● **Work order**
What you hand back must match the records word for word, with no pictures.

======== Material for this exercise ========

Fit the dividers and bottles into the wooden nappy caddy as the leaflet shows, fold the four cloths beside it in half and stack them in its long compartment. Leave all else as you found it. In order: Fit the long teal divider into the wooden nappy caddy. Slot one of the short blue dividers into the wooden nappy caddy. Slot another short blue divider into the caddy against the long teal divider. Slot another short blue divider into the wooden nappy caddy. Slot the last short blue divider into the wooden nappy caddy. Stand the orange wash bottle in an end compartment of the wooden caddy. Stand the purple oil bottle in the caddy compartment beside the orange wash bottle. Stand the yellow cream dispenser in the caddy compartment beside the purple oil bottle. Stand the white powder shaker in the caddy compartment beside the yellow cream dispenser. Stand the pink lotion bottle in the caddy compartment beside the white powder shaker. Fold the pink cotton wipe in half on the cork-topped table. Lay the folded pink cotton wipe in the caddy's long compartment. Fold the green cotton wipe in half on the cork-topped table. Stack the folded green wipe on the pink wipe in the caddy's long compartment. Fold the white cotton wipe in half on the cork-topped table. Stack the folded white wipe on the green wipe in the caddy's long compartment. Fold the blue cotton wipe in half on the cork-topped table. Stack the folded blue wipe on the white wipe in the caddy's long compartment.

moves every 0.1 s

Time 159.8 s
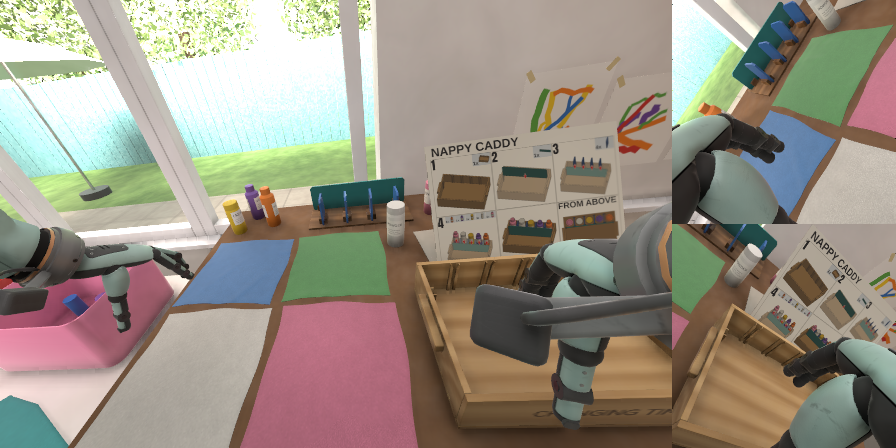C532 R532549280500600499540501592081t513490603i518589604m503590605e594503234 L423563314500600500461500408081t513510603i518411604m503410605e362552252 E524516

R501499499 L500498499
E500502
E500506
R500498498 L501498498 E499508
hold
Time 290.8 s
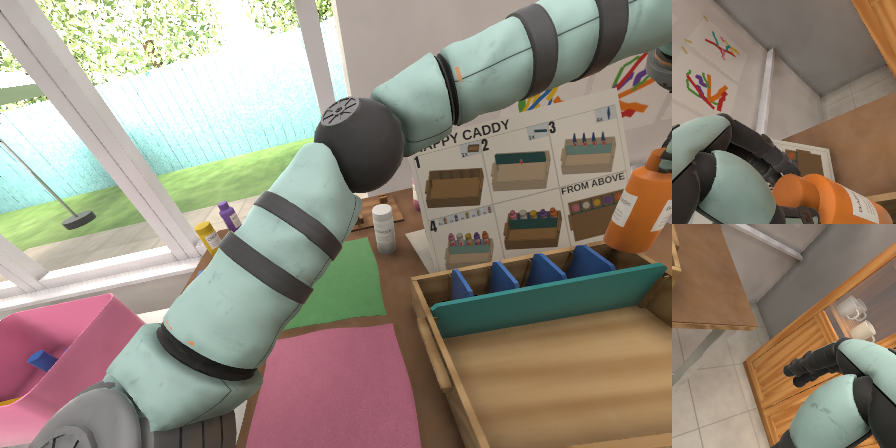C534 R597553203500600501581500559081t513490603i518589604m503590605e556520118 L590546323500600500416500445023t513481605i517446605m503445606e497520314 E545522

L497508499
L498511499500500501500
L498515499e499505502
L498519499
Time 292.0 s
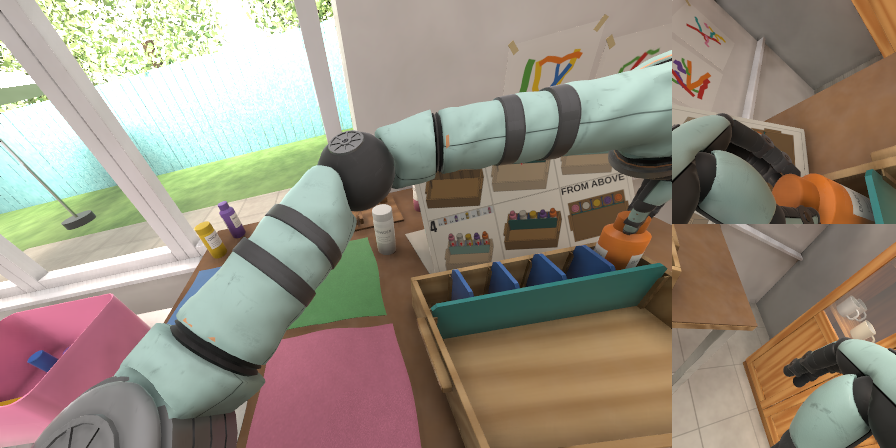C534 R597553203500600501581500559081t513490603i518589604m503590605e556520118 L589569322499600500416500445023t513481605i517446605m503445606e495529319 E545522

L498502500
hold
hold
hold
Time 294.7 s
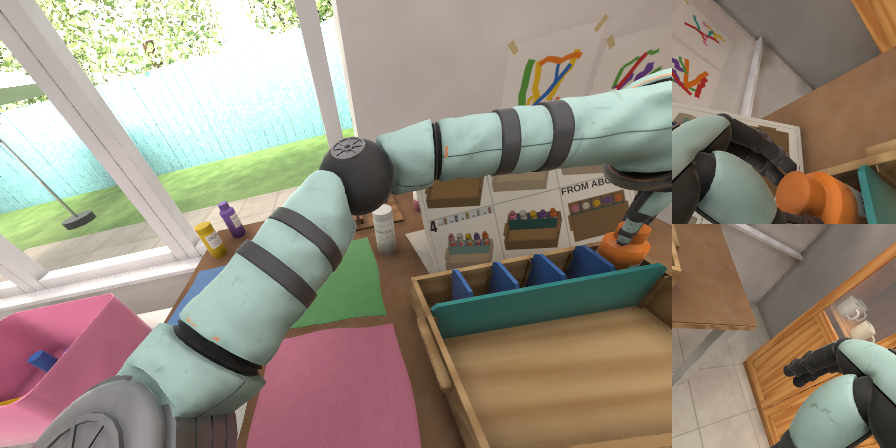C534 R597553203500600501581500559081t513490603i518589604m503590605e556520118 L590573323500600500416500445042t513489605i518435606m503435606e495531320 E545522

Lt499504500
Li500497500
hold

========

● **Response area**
Fit the dividers and bottles into the wooden nappy caddy as the leaflet shows, fold the four cloths beside it in half and stack them in its long compartment. Leave all else as you found it. In order: Fit the long teal divider into the wooden nappy caddy. Slot one of the short blue dividers into the wooden nappy caddy. Slot another short blue divider into the caddy against the long teal divider. Slot another short blue divider into the wooden nappy caddy. Slot the last short blue divider into the wooden nappy caddy. Stand the orange wash bottle in an end compartment of the wooden caddy. Stand the purple oil bottle in the caddy compartment beside the orange wash bottle. Stand the yellow cream dispenser in the caddy compartment beside the purple oil bottle. Stand the white powder shaker in the caddy compartment beside the yellow cream dispenser. Stand the pink lotion bottle in the caddy compartment beside the white powder shaker. Fold the pink cotton wipe in half on the cork-topped table. Lay the folded pink cotton wipe in the caddy's long compartment. Fold the green cotton wipe in half on the cork-topped table. Stack the folded green wipe on the pink wipe in the caddy's long compartment. Fold the white cotton wipe in half on the cork-topped table. Stack the folded white wipe on the green wipe in the caddy's long compartment. Fold the blue cotton wipe in half on the cork-topped table. Stack the folded blue wipe on the white wipe in the caddy's long compartment.

moves every 0.1 s

Time 159.8 s
C532 R532549280500600499540501592081t513490603i518589604m503590605e594503234 L423563314500600500461500408081t513510603i518411604m503410605e362552252 E524516

R501499499 L500498499
E500502
E500506
R500498498 L501498498 E499508
hold
Time 290.8 s
C534 R597553203500600501581500559081t513490603i518589604m503590605e556520118 L590546323500600500416500445023t513481605i517446605m503445606e497520314 E545522

L497508499
L498511499500500501500
L498515499e499505502
L498519499
Time 292.0 s
C534 R597553203500600501581500559081t513490603i518589604m503590605e556520118 L589569322499600500416500445023t513481605i517446605m503445606e495529319 E545522

L498502500
hold
hold
hold
Time 294.7 s
C534 R597553203500600501581500559081t513490603i518589604m503590605e556520118 L590573323500600500416500445042t513489605i518435606m503435606e495531320 E545522

Lt499504500
Li500497500
hold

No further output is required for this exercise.